Saif al-Islam berperan penting dalam membentuk kebijakan dan memediasi misi diplomatik sensitif tingkat tinggi. Ia memimpin pembicaraan mengenai penghentian program senjata pemusnah massal Libya dan menegosiasikan kompensasi bagi keluarga korban pengeboman Pan Am Penerbangan 103 di atas Lockerbie, Skotlandia, pada 1988.
Bertekad untuk menghapus status Libya sebagai negara "paria", ia menjalin hubungan dengan Barat dan mencitrakan dirinya sebagai seorang reformis yang menyerukan adanya konstitusi serta penghormatan terhadap hak asasi manusia.
Dari Reformis Menjadi Loyalis Garis Keras
Lulusan London School of Economics dan fasih berbahasa Inggris, Saif al-Islam sempat dipandang banyak pemerintah asing sebagai wajah Libya yang lebih bisa diterima dan ramah terhadap Barat.
Namun, ketika pemberontakan pecah melawan kekuasaan panjang Gaddafi pada tahun 2011, Saif al-Islam segera memilih loyalitas keluarga dan klan di atas persahabatannya dengan pihak Barat. Ia menjadi arsitek penumpasan brutal terhadap para pemberontak, yang ia sebut sebagai "tikus".
Dalam wawancara dengan Reuters saat pemberontakan berlangsung, ia menegaskan: "Kami bertempur di sini di Libya, kami mati di sini di Libya."
Ia memperingatkan bahwa sungai darah akan mengalir dan pemerintah akan bertempur hingga laki-laki, perempuan, dan peluru terakhir.
"Seluruh Libya akan hancur. Kita akan butuh 40 tahun untuk mencapai kesepakatan tentang cara menjalankan negara ini, karena hari ini, semua orang ingin menjadi presiden, atau emir, dan semua orang ingin menjalankan negara," ujarnya sambil mengacungkan jari ke arah kamera dalam sebuah siaran televisi.
'Saya Tetap di Sini'
Setelah pemberontak menguasai ibu kota Tripoli, Saif al-Islam mencoba melarikan diri ke negara tetangga, Niger, dengan menyamar sebagai suku Badui. Milisi Brigade Abu Bakr Sadik menangkapnya di jalan gurun dan membawanya ke kota Zintan, sekitar satu bulan setelah ayahnya diburu dan ditembak mati oleh pemberontak.
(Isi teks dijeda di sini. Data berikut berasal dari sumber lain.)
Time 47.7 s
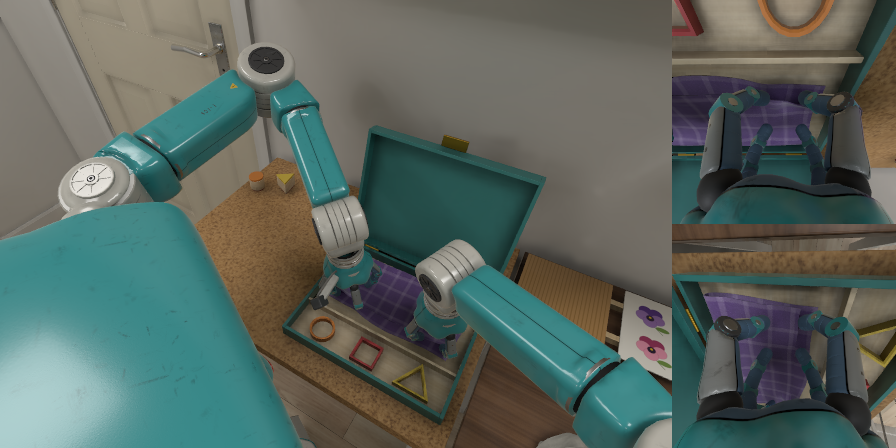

"Saya tetap di sini. Mereka akan mengosongkan isi senjata mereka ke tubuh saya saat saya keluar dari sini," katanya dalam rekaman audio saat ratusan pria mengerumuni pesawat angkut tua angkatan udara Libya.
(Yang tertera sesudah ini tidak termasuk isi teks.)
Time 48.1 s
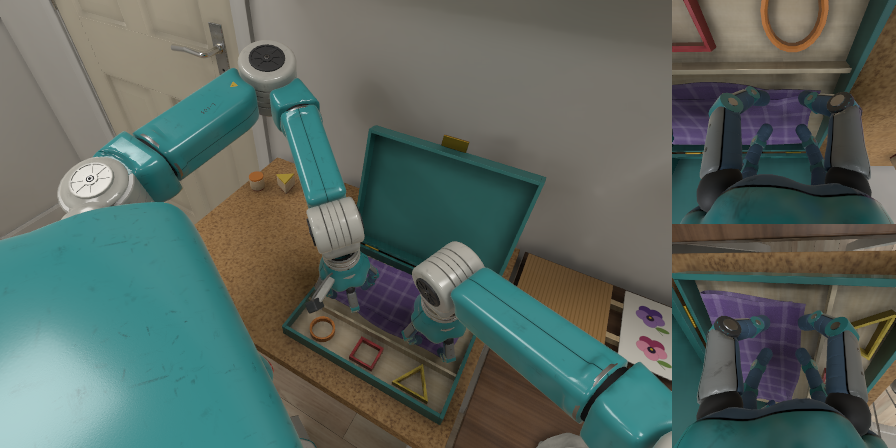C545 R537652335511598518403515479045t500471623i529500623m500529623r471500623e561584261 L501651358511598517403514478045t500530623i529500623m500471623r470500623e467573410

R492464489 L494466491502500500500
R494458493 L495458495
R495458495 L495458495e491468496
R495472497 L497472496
Saif al-Islam dikhianati oleh seorang nomaden Libya yang membocorkan keberadaannya kepada para penangkap. Ia menghabiskan enam tahun berikutnya dalam tahanan di Zintan, sebuah kondisi yang sangat kontras dengan kehidupan mewah yang ia jalani di masa kekuasaan ayahnya, saat ia memiliki harimau peliharaan, berburu dengan elang, dan bergaul dengan kalangan atas Inggris saat berkunjung ke London.
Human Rights Watch sempat menemuinya di Zintan. Hanan Salah, direktur lembaga tersebut untuk wilayah Libya, mengatakan kepada Reuters saat itu bahwa Saif tidak mengeluhkan adanya penganiayaan. "Kami memang menyampaikan kekhawatiran tentang Gaddafi yang ditahan di sel isolasi hampir sepanjang waktu selama dia ditahan," ujarnya.